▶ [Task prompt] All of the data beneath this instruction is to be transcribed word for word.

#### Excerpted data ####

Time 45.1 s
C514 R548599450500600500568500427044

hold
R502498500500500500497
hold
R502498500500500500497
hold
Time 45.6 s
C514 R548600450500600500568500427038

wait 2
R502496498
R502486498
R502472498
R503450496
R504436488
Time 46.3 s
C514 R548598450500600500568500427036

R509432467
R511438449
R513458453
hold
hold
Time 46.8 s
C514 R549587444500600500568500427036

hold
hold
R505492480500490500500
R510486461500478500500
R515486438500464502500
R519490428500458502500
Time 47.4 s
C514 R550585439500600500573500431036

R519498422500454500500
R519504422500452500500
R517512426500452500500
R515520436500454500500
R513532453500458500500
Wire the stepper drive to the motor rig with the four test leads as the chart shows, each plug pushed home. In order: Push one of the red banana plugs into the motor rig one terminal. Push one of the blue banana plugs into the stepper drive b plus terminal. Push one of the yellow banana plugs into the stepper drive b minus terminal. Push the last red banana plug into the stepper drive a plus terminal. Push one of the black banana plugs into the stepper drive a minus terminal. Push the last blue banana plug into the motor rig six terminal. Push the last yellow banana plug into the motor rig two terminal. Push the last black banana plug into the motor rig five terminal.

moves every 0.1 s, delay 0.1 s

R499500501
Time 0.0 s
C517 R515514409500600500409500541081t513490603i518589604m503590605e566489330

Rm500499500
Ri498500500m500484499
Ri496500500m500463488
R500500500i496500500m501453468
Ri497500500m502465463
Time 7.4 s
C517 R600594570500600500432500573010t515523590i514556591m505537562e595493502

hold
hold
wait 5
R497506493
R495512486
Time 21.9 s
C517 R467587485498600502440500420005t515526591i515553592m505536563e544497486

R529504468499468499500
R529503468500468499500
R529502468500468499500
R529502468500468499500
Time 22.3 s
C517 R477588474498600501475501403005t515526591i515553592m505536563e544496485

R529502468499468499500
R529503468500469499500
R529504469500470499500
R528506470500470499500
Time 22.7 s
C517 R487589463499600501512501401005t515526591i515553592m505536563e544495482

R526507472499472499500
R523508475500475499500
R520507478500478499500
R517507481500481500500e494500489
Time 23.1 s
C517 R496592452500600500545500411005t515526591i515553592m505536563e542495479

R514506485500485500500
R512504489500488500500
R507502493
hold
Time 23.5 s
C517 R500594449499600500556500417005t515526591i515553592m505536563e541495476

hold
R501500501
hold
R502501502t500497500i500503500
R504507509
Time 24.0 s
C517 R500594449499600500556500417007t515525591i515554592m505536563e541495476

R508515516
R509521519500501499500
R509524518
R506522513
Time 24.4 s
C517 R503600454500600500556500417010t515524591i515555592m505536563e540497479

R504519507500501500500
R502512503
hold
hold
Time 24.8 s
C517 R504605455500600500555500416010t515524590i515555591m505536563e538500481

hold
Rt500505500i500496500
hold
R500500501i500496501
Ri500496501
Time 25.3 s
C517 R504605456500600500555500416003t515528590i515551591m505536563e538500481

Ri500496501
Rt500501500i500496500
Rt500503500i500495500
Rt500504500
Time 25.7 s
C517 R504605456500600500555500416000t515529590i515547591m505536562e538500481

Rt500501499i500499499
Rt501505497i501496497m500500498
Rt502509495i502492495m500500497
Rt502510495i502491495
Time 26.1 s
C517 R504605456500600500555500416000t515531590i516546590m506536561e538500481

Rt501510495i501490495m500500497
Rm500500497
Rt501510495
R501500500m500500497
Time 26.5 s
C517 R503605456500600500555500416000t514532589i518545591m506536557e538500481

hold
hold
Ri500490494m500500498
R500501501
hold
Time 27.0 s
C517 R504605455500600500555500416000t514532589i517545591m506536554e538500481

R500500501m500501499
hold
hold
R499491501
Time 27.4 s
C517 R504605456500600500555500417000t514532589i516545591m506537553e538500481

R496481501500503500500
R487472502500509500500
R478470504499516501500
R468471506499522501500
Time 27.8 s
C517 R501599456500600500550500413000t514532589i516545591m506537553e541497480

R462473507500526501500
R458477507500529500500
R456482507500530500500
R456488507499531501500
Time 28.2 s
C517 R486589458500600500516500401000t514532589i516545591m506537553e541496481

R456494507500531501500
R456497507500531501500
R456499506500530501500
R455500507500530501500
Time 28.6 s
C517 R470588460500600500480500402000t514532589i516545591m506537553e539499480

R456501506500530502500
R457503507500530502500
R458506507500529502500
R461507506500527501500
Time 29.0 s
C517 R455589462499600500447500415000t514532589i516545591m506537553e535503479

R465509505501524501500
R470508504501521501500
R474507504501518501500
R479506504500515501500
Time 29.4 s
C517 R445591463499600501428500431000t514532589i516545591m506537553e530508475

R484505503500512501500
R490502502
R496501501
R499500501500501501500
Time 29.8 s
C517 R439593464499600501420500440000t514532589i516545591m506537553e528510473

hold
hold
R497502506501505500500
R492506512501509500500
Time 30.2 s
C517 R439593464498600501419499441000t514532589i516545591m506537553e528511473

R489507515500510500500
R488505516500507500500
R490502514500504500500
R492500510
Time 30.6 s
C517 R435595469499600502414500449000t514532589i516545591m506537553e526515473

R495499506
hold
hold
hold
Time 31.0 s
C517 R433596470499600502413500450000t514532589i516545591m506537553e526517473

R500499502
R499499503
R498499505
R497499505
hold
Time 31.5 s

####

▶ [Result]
Time 45.1 s
C514 R548599450500600500568500427044

hold
R502498500500500500497
hold
R502498500500500500497
hold
Time 45.6 s
C514 R548600450500600500568500427038

wait 2
R502496498
R502486498
R502472498
R503450496
R504436488
Time 46.3 s
C514 R548598450500600500568500427036

R509432467
R511438449
R513458453
hold
hold
Time 46.8 s
C514 R549587444500600500568500427036

hold
hold
R505492480500490500500
R510486461500478500500
R515486438500464502500
R519490428500458502500
Time 47.4 s
C514 R550585439500600500573500431036

R519498422500454500500
R519504422500452500500
R517512426500452500500
R515520436500454500500
R513532453500458500500
Wire the stepper drive to the motor rig with the four test leads as the chart shows, each plug pushed home. In order: Push one of the red banana plugs into the motor rig one terminal. Push one of the blue banana plugs into the stepper drive b plus terminal. Push one of the yellow banana plugs into the stepper drive b minus terminal. Push the last red banana plug into the stepper drive a plus terminal. Push one of the black banana plugs into the stepper drive a minus terminal. Push the last blue banana plug into the motor rig six terminal. Push the last yellow banana plug into the motor rig two terminal. Push the last black banana plug into the motor rig five terminal.

moves every 0.1 s, delay 0.1 s

R499500501
Time 0.0 s
C517 R515514409500600500409500541081t513490603i518589604m503590605e566489330

Rm500499500
Ri498500500m500484499
Ri496500500m500463488
R500500500i496500500m501453468
Ri497500500m502465463
Time 7.4 s
C517 R600594570500600500432500573010t515523590i514556591m505537562e595493502

hold
hold
wait 5
R497506493
R495512486
Time 21.9 s
C517 R467587485498600502440500420005t515526591i515553592m505536563e544497486

R529504468499468499500
R529503468500468499500
R529502468500468499500
R529502468500468499500
Time 22.3 s
C517 R477588474498600501475501403005t515526591i515553592m505536563e544496485

R529502468499468499500
R529503468500469499500
R529504469500470499500
R528506470500470499500
Time 22.7 s
C517 R487589463499600501512501401005t515526591i515553592m505536563e544495482

R526507472499472499500
R523508475500475499500
R520507478500478499500
R517507481500481500500e494500489
Time 23.1 s
C517 R496592452500600500545500411005t515526591i515553592m505536563e542495479

R514506485500485500500
R512504489500488500500
R507502493
hold
Time 23.5 s
C517 R500594449499600500556500417005t515526591i515553592m505536563e541495476

hold
R501500501
hold
R502501502t500497500i500503500
R504507509
Time 24.0 s
C517 R500594449499600500556500417007t515525591i515554592m505536563e541495476

R508515516
R509521519500501499500
R509524518
R506522513
Time 24.4 s
C517 R503600454500600500556500417010t515524591i515555592m505536563e540497479

R504519507500501500500
R502512503
hold
hold
Time 24.8 s
C517 R504605455500600500555500416010t515524590i515555591m505536563e538500481

hold
Rt500505500i500496500
hold
R500500501i500496501
Ri500496501
Time 25.3 s
C517 R504605456500600500555500416003t515528590i515551591m505536563e538500481

Ri500496501
Rt500501500i500496500
Rt500503500i500495500
Rt500504500
Time 25.7 s
C517 R504605456500600500555500416000t515529590i515547591m505536562e538500481

Rt500501499i500499499
Rt501505497i501496497m500500498
Rt502509495i502492495m500500497
Rt502510495i502491495
Time 26.1 s
C517 R504605456500600500555500416000t515531590i516546590m506536561e538500481

Rt501510495i501490495m500500497
Rm500500497
Rt501510495
R501500500m500500497
Time 26.5 s
C517 R503605456500600500555500416000t514532589i518545591m506536557e538500481

hold
hold
Ri500490494m500500498
R500501501
hold
Time 27.0 s
C517 R504605455500600500555500416000t514532589i517545591m506536554e538500481

R500500501m500501499
hold
hold
R499491501
Time 27.4 s
C517 R504605456500600500555500417000t514532589i516545591m506537553e538500481

R496481501500503500500
R487472502500509500500
R478470504499516501500
R468471506499522501500
Time 27.8 s
C517 R501599456500600500550500413000t514532589i516545591m506537553e541497480

R462473507500526501500
R458477507500529500500
R456482507500530500500
R456488507499531501500
Time 28.2 s
C517 R486589458500600500516500401000t514532589i516545591m506537553e541496481

R456494507500531501500
R456497507500531501500
R456499506500530501500
R455500507500530501500
Time 28.6 s
C517 R470588460500600500480500402000t514532589i516545591m506537553e539499480

R456501506500530502500
R457503507500530502500
R458506507500529502500
R461507506500527501500
Time 29.0 s
C517 R455589462499600500447500415000t514532589i516545591m506537553e535503479

R465509505501524501500
R470508504501521501500
R474507504501518501500
R479506504500515501500
Time 29.4 s
C517 R445591463499600501428500431000t514532589i516545591m506537553e530508475

R484505503500512501500
R490502502
R496501501
R499500501500501501500
Time 29.8 s
C517 R439593464499600501420500440000t514532589i516545591m506537553e528510473

hold
hold
R497502506501505500500
R492506512501509500500
Time 30.2 s
C517 R439593464498600501419499441000t514532589i516545591m506537553e528511473

R489507515500510500500
R488505516500507500500
R490502514500504500500
R492500510
Time 30.6 s
C517 R435595469499600502414500449000t514532589i516545591m506537553e526515473

R495499506
hold
hold
hold
Time 31.0 s
C517 R433596470499600502413500450000t514532589i516545591m506537553e526517473

R500499502
R499499503
R498499505
R497499505
hold
Time 31.5 s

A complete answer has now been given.